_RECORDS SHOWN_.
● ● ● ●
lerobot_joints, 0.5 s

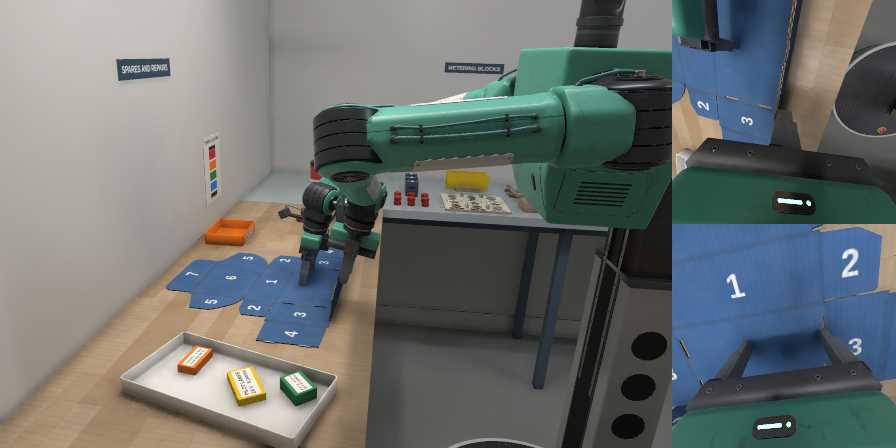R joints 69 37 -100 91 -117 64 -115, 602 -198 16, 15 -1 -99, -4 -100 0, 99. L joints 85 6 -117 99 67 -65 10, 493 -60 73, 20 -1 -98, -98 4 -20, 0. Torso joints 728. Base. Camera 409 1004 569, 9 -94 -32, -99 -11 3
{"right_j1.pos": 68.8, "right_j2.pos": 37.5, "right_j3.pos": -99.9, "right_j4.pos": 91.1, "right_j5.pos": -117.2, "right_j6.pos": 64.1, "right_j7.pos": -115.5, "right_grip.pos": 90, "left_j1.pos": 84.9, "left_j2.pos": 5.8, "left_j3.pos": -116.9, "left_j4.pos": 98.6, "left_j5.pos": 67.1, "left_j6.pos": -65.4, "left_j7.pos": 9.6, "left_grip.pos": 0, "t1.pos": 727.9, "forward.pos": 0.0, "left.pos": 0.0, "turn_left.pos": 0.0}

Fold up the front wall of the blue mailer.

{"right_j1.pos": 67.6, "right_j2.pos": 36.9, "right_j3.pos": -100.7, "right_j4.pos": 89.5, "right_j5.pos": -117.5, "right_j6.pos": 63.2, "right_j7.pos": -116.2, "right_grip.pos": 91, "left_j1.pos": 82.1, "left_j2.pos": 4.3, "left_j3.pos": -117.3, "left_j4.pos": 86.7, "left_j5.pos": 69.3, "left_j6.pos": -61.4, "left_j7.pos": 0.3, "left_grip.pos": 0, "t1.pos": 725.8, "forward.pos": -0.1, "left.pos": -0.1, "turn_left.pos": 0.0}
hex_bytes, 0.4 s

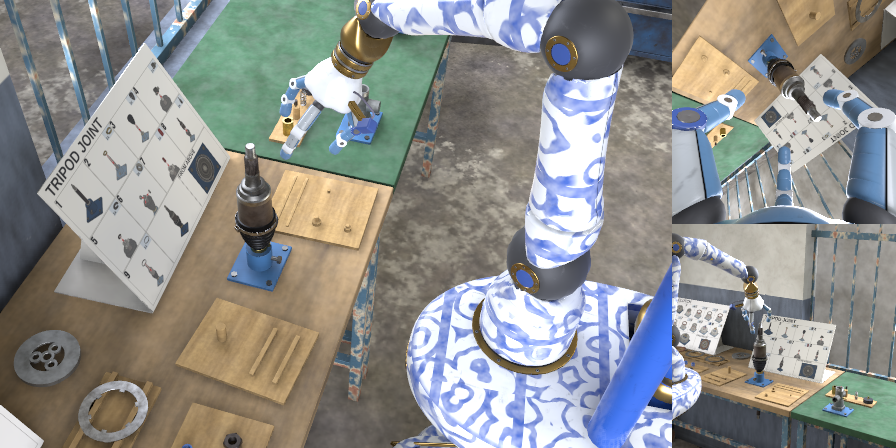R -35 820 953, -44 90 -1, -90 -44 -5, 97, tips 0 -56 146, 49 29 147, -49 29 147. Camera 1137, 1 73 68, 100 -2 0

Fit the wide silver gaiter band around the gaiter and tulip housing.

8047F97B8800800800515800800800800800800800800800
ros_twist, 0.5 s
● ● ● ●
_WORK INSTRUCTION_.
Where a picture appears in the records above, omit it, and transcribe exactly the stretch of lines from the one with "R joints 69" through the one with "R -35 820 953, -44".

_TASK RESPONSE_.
R joints 69 37 -100 91 -117 64 -115, 602 -198 16, 15 -1 -99, -4 -100 0, 99. L joints 85 6 -117 99 67 -65 10, 493 -60 73, 20 -1 -98, -98 4 -20, 0. Torso joints 728. Base. Camera 409 1004 569, 9 -94 -32, -99 -11 3
{"right_j1.pos": 68.8, "right_j2.pos": 37.5, "right_j3.pos": -99.9, "right_j4.pos": 91.1, "right_j5.pos": -117.2, "right_j6.pos": 64.1, "right_j7.pos": -115.5, "right_grip.pos": 90, "left_j1.pos": 84.9, "left_j2.pos": 5.8, "left_j3.pos": -116.9, "left_j4.pos": 98.6, "left_j5.pos": 67.1, "left_j6.pos": -65.4, "left_j7.pos": 9.6, "left_grip.pos": 0, "t1.pos": 727.9, "forward.pos": 0.0, "left.pos": 0.0, "turn_left.pos": 0.0}

Fold up the front wall of the blue mailer.

{"right_j1.pos": 67.6, "right_j2.pos": 36.9, "right_j3.pos": -100.7, "right_j4.pos": 89.5, "right_j5.pos": -117.5, "right_j6.pos": 63.2, "right_j7.pos": -116.2, "right_grip.pos": 91, "left_j1.pos": 82.1, "left_j2.pos": 4.3, "left_j3.pos": -117.3, "left_j4.pos": 86.7, "left_j5.pos": 69.3, "left_j6.pos": -61.4, "left_j7.pos": 0.3, "left_grip.pos": 0, "t1.pos": 725.8, "forward.pos": -0.1, "left.pos": -0.1, "turn_left.pos": 0.0}
hex_bytes, 0.4 s

R -35 820 953, -44 90 -1, -90 -44 -5, 97, tips 0 -56 146, 49 29 147, -49 29 147. Camera 1137, 1 73 68, 100 -2 0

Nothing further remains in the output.